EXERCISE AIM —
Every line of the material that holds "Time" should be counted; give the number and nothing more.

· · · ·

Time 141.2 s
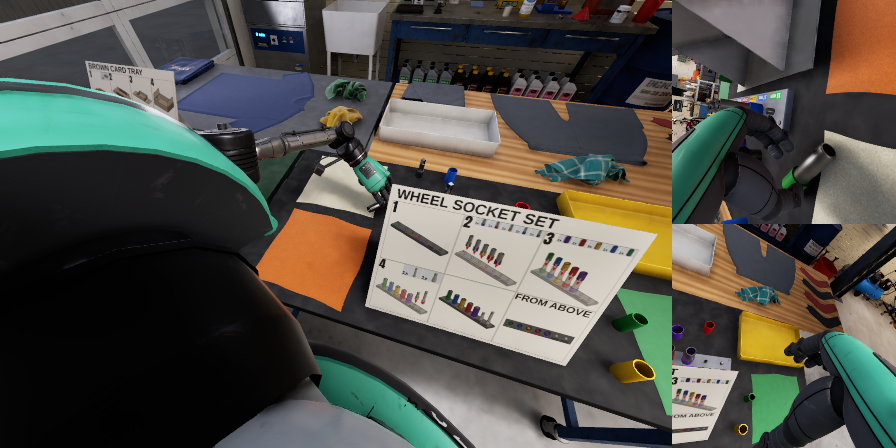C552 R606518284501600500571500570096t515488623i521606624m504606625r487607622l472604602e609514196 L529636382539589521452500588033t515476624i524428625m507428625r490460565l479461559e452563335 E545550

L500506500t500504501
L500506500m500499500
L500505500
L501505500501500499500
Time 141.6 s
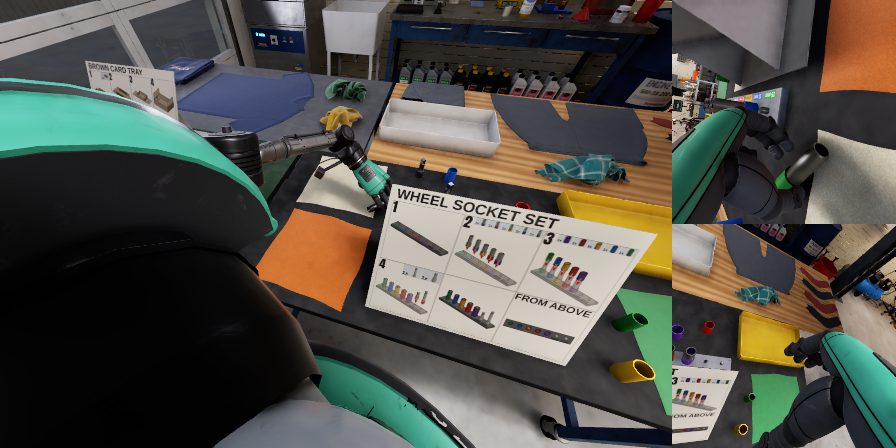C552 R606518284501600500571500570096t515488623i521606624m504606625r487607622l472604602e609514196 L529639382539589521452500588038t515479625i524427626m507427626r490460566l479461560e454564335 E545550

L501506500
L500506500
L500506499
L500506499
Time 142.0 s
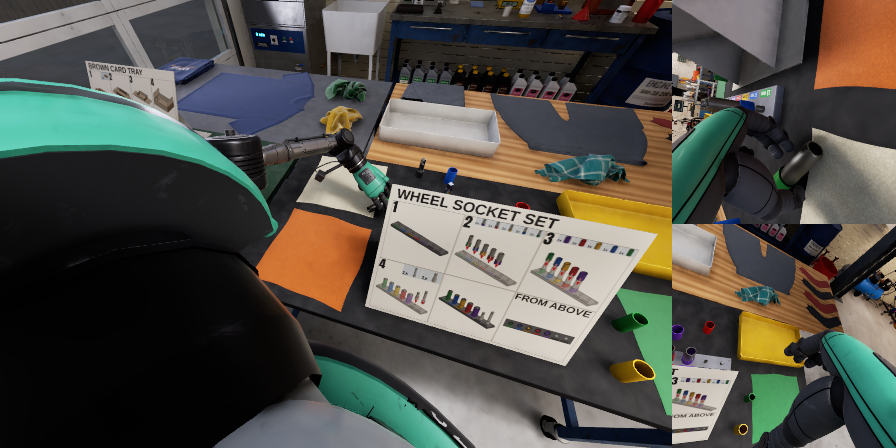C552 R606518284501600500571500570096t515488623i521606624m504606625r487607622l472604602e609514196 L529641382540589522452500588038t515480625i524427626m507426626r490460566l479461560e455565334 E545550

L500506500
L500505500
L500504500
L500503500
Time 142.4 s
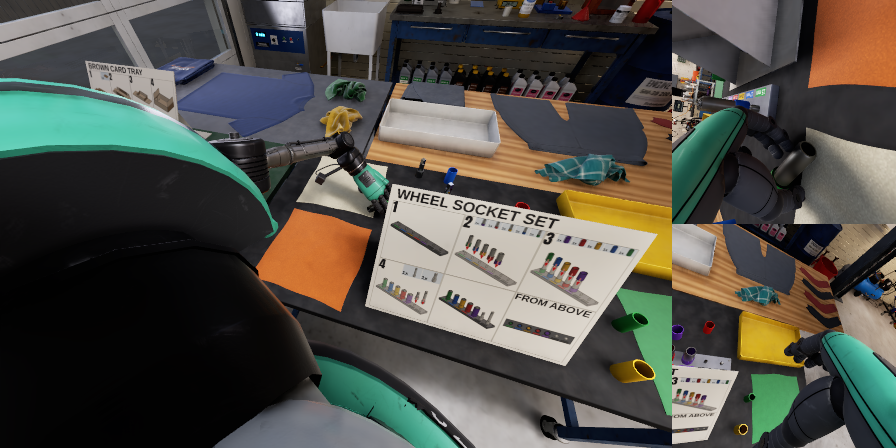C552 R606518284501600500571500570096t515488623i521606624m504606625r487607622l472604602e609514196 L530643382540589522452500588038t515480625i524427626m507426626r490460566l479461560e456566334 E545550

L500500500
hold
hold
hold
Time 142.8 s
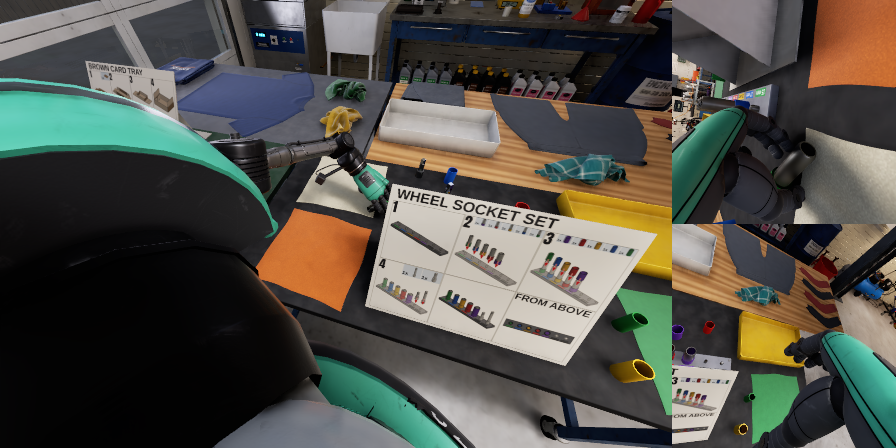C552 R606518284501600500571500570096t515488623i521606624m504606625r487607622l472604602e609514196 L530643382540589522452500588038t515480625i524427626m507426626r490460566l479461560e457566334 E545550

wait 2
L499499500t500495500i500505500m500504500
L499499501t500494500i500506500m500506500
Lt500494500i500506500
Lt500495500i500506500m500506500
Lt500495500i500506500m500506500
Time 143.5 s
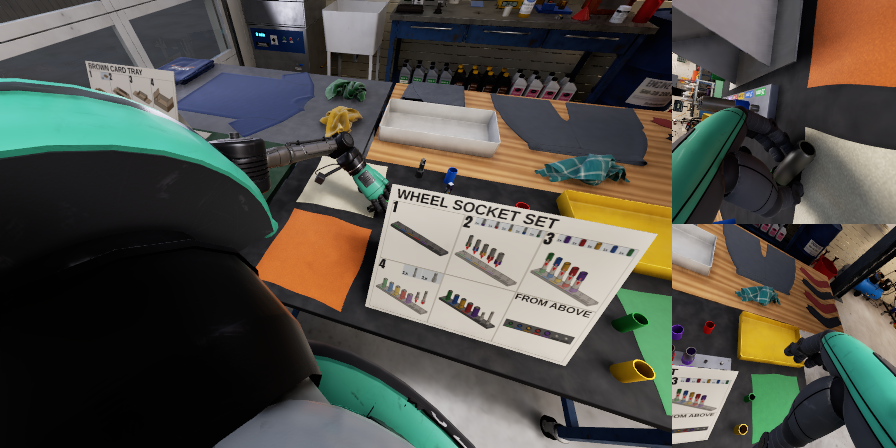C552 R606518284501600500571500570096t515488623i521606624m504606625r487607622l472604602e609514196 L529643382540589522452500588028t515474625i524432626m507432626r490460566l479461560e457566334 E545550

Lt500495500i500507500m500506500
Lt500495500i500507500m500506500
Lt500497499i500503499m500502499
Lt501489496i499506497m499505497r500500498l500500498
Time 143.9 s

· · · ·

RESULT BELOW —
7